Research: PITTLER and colleagues, D

Listed in Issue 56

Abstract

PITTLER and colleagues, Department of Complementary Medicine, School of Postgraduate Medicine and Health Sciences, University of Exeter, Exeter, United Kingdom. MHPittler@exeter.ac.uk systematically investigated the location bias in controlled clinical trials of complementary and alternative medicine.

Background

The authors set out to systematically investigate location bias of controlled clinical trials in complementary and alternative medicine (CAM).

Methodology

Literature searches were performed to identify systematic reviews and meta-analyses, which were used to retrieve controlled clinical trials. Trials were categorized by whether they appeared in CAM or mainstream medical (MM) journals, their direction of outcome, methodological quality, and sample size.

Results

351 trials were analysed. A predominance of positive trials was seen in non-impact factor CAM and MM journals, (58) / (78) (74%) and (76) / (102) (75%) respectively, and also in low impact factor CAM and MM journals.
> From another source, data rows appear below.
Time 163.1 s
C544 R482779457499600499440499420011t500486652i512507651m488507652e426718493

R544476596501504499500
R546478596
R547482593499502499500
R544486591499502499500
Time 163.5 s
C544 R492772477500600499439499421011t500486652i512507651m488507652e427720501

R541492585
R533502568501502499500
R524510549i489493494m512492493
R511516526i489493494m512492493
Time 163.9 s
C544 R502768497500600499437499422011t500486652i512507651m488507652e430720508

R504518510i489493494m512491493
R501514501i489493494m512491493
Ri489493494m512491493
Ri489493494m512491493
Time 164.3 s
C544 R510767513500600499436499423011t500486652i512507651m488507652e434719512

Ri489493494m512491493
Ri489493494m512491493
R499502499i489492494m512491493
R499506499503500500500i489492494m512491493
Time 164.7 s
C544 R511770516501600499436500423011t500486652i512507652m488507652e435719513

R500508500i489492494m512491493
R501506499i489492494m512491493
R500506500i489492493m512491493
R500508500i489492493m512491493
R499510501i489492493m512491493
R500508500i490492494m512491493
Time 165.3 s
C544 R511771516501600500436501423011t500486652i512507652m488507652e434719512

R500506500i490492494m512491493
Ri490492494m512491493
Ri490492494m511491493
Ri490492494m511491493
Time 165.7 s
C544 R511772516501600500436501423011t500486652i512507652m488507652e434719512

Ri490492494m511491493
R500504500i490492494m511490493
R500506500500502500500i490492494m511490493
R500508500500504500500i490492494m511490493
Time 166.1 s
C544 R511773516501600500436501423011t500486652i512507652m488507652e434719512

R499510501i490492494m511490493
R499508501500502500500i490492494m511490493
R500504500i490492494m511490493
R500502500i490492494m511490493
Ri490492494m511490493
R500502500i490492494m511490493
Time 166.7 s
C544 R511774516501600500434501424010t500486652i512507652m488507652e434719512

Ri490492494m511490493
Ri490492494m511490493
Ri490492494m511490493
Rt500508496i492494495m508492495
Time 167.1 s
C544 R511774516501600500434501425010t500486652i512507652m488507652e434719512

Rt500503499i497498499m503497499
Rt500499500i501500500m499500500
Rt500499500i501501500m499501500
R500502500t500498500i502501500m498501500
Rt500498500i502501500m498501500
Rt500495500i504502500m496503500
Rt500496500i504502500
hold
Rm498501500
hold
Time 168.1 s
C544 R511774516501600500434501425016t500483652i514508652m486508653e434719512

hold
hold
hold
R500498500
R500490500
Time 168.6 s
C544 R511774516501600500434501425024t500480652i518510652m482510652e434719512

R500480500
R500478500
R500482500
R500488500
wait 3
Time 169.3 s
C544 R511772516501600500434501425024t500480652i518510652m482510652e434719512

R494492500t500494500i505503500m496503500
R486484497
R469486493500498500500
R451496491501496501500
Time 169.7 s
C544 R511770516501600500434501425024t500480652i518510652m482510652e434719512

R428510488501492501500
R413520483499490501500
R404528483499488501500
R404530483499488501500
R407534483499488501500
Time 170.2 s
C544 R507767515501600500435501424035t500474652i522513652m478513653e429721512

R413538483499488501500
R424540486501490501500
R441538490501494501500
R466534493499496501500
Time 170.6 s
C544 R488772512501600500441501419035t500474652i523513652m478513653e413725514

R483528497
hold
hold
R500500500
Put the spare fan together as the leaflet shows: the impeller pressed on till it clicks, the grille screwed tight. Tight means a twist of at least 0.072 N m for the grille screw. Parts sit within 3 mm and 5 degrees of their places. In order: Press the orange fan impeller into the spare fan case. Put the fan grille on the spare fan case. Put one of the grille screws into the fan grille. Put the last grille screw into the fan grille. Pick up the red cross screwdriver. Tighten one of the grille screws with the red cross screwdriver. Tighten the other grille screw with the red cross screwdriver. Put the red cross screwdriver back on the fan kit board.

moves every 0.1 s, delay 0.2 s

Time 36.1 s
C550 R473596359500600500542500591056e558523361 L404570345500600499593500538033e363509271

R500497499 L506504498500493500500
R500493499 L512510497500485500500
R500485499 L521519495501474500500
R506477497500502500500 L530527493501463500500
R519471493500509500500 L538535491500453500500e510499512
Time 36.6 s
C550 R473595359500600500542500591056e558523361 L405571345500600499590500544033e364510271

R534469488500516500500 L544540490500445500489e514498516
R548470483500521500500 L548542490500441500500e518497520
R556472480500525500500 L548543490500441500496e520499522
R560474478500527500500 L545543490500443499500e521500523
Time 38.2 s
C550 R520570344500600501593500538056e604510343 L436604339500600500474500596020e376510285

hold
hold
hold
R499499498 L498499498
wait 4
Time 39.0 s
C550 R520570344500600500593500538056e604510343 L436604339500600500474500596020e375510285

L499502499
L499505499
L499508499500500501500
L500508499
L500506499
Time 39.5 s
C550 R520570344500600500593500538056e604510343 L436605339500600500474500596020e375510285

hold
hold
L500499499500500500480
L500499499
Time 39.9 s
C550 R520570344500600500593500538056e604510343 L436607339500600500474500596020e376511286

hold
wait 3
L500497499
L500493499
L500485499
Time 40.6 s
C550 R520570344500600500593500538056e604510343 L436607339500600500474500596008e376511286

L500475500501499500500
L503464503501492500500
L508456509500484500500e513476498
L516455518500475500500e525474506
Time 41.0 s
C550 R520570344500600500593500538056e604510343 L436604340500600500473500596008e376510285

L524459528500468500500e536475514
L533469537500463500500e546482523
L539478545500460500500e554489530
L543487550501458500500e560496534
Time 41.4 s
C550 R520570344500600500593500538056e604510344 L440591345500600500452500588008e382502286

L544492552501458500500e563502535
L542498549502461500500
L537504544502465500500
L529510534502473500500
In high impact factor MM journals there were equal numbers of positive and negative trials, a distribution significantly different from all other journal categories (P < 0.05). Quality scores were significantly lower for positive than negative trials in non-impact factor CAM journals (P < 0.02). A similar trend was seen in low-impact factor CAM journals, but this was not statistically significant. There were no significant differences between the quality scores of positive and negative trials published in MM journals, except for high impact factor journals, in which positive trials had significantly lower scores than negative trials (P = 0.048). There was no difference between positive and negative trials in any category in terms of sample size.

Conclusion

More positive than negative trials of complementary therapies are published, except in high-impact factor MM journals. In non-impact factor CAM journals positive studies were of poorer methodological quality than the corresponding negative studies. This was not the case in MM journals that published on a wider range of therapies, except in those with high impact factors. Thus location of trials in terms of journal type and impact factor should be taken into account when the literature on complementary therapies is being examined.

References

Pittler MH et al. Location bias in controlled clinical trials of complementary/ alternative therapies. Journal of Clinical Epidemiology 53(5): 485-9. May 2000.